Засветился в низинах туман.

И в предчувствии первых морозов

Помрачнел придорожный бурьян.

(1969)

...И по далеким дорогам

В памяти нежно пронес

Желтое поле над логом,

Тихо звенящий овес.

(1971)

Но, в отличие от Рубцова и других «тихих лириков», Жигулин придает теме родной природы масштабное философское звучание: эта неброская красота есть воплощение ни с чем не сравнимой ценности Жизни, с которой человеку рано или позно придется расстаться. Поэт ни на минуту не сглаживает трагизма осмысляемой коллизии. Герой стихов 1960-х годов даже бунтарски оглашает свою непримиримость с роковой обреченностью. Например, стихотворение

«О, жизнь! Я все тебе прощаю...» (1965), где лирический герой перечисляет массу перенесенных бед и несчастий, завершается так: «Но даже горечь дней колымских/ Тебе я все-таки прощу.
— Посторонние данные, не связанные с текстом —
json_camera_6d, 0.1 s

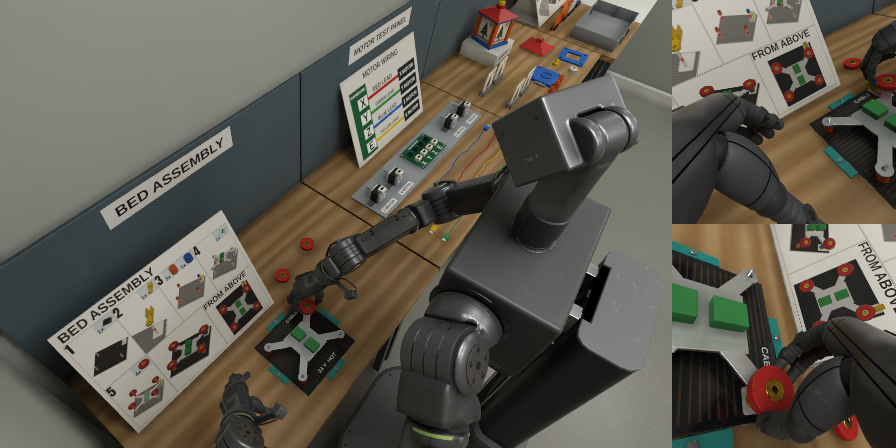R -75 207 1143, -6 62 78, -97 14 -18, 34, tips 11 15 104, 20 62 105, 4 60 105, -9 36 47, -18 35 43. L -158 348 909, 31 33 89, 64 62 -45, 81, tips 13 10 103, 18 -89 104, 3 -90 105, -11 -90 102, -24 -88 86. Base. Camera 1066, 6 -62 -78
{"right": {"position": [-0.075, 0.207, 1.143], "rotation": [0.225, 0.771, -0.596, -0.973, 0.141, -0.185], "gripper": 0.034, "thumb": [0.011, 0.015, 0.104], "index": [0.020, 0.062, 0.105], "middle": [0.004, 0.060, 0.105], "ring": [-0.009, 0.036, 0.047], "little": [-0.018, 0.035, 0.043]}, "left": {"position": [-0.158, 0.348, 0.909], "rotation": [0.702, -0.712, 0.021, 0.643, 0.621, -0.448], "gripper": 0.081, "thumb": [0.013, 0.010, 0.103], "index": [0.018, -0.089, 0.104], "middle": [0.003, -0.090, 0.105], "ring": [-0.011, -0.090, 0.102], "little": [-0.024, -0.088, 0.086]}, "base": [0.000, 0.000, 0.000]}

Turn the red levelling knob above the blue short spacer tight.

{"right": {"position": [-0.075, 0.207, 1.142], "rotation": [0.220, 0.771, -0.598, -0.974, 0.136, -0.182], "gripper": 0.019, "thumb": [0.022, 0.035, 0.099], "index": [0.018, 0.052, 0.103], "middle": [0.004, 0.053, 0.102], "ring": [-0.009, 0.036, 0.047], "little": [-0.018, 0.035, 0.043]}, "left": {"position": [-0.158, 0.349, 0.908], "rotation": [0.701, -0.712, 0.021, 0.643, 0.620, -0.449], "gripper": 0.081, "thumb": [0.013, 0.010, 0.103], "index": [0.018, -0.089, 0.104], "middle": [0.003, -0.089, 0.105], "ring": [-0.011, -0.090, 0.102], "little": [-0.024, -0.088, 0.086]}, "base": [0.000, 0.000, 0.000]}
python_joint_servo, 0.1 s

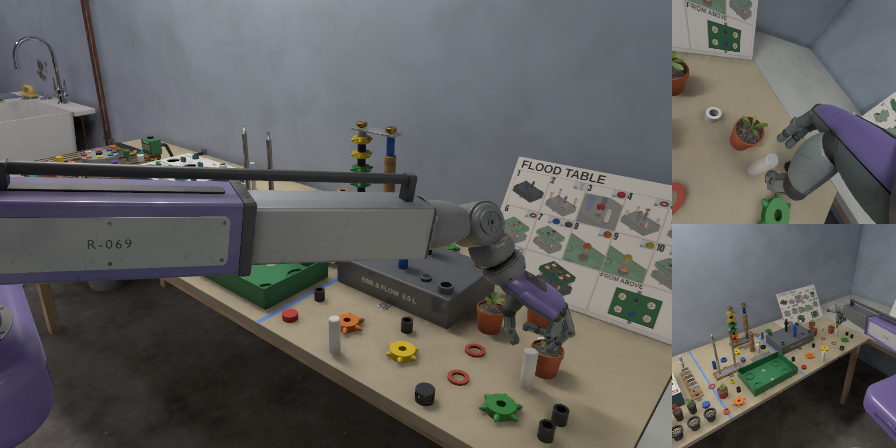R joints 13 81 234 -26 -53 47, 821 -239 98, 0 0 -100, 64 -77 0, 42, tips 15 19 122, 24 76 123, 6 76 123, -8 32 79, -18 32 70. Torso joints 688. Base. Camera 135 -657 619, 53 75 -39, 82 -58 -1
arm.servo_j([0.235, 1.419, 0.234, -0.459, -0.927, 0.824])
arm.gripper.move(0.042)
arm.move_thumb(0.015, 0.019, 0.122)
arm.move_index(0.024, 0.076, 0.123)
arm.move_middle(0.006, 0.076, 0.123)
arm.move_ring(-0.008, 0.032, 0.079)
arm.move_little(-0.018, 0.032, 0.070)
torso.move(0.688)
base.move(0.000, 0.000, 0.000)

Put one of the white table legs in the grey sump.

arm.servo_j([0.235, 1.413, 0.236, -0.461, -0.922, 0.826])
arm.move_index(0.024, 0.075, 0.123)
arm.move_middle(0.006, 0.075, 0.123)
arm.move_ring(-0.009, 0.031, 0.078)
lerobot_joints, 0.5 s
И только с тем, что вечно стынуть/ Придется где-то без следа,/ Что должен я тебя покинуть, —/ Не примирюсь я никогда». Но по мере того как в поэтическом мире Жигулина раздвигалась,

обретая все новые и новые подробности и краски, картина родной природы, происходило изменение тональности — бунтарские, «богоборческие» ноты стали вытесняться нотами элегическими. Такова тональность одного из самых лучших стихотворений Анатолия Жигулина, которое начинается поразительно емким и точным афоризмом: «Жизнь! Нечаянная радость./ Счастье, выпавшее мне», а завершается теплым, но не лишенным печали чувством: «Все приму, что мчится мимо/ По дорогам бытия.../ Жаль, что ты неповторима,/ Жизнь прекрасная моя». Это написано в 1976 году, но и спустя двадцать лет поэт спрессует то же чувство в двустишие: «Жизнь пронзительно прекрасна,/ Только жаль — не навсегда». В поисках опор своего экзистенциального самостоянья герой Жигулина обращается, как и другие авторы «тихой лирики», к корням. Но примечательно, что в его «корневую систему» автор вводит на равных с легендарной историей Руси семью и семейное родословие. Это и далекие «мои счастливые предки» (1966), чья жизнь

продлена в детях и внуках. Это и «Дорогие родители! Мать и отец!» (1976), которых сын просит: «Еще многое мне/ Вы должны о себе рассказать,/ Чтобы я рассказал/ Моему несмышленому сыну». Семейственная душевная слитность предполагает самоотверженную готовность принять на себя удары, направленные против близких. Есть у Жигулина короткая баллада «Отец», сюжетом которой становится сцена допроса в «сером доме», — от отца требовали отречения

от сына, объявленного «врагом народа». Вот развязка сюжета:

Но поднялся со стула

Мой старый отец.

И в глазах его честных

Был тоже — свинец.

— Я не верю! — сказал он,

Листок отстраня. —

Если сын виноват —

Расстреляйте меня.

Отечественная История для героя Жигулина — это тоже родное, кровное. И на нее он распространяет чувство ответственности. Но груз такой ответственности он возлагает не на отдельного человека, а на весь народ. Так, стихотворение «Из российской истории» (1976), повествующее о том, как в начале 1930-х годов был разорен старинный северный монастырь, как была уничтожена древняя библиотека, «и может быть, подлинник "Слова" сгорел в том ужасном огне», Жигулин заканчивает неожиданным риторическим ходом:

Горели и акты и святцы,

Сказанья родимой земли.

Да что же вы наделали, братцы!

Да как же вы это смогли?

Это «братцы», обращенное к ослепленным вседозволенностью варварам, переводит весь текст в иной план: сам народ, «братцы», жгли и рушили древние святыни, и поэт не отделяет себя от

них, он принимает на себя моральную ответственность за их преступления. Это тоже часть истории. И искупить эту вину можно лишь совестливой болью. Таково новое звучание, которое придал Анатолий Жигулин мотиву «самой кровной связи» с народом и народным миром.